I would even argue the opposite: For the same variance I would expect the error to be more perceptible for (blue noise) quasirandom MC, because it can lead to regular patterns in the noise.

[0]: https://en.m.wikipedia.org/wiki/Quasi-Monte_Carlo_method

Thank you. Now I understand the use case.

Blue noise is not specific to AI at all, it's often needed for wherever you need your random to look random to the human eye: true random/white noise, doesn't look random to us, because it has elements that look too clumped up to each other, blue noise has nicely separated elements in places that look random.

If you're willing to watch a developer go through some concrete reasons why blue noise is useful, Casey Muratori has some episodes dedicated to exploring ways of calculating light propagation in a 3D environment in his HandMade Hero series. (The first mention I could find for "blue noise" is in ep. 428: https://guide.handmadehero.org/code/, so I would start from there)

I notice that the actual noise has more moiré patterns than traditional blue noise. But it does probably sample better over a time series.

Yeah, this annoyed me about the paper.
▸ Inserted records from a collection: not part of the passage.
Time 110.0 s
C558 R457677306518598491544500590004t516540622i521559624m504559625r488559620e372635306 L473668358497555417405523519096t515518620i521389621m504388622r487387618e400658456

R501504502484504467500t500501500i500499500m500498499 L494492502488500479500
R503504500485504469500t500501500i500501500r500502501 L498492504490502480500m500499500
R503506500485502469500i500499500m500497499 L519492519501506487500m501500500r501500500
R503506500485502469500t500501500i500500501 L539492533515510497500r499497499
Clearly there are significant visual issues with patterns forming, but they just hand wave it away and basically say "according to all these common quality metrics, this method is superior". These patterns make it a non-starter for a ton of the use cases for blue noise, the authors should have been far more humble in making their case and addressing counterpoints.

There are definitely cases where you want the frequency domain power spectrum to be as close to perfect as possible, and this paper (GBN) is a step above the previous SoTA (Blue Noise Through Optimal Transport).

However I agree about the visual result… Qualitatively, the GBN results look almost like WSJ illustrations, with tight, flowing patterns. In contrast, GBN looks noisier but much more organic, like film grain.

Whether the visual difference will matter depends on the application. If you're reducing grayscale to 1 bit, as in the paper's examples, you're very aware of any patterns. However if you're reducing a floating point color image to 8 bits per color channel, you may never be able to spot the difference.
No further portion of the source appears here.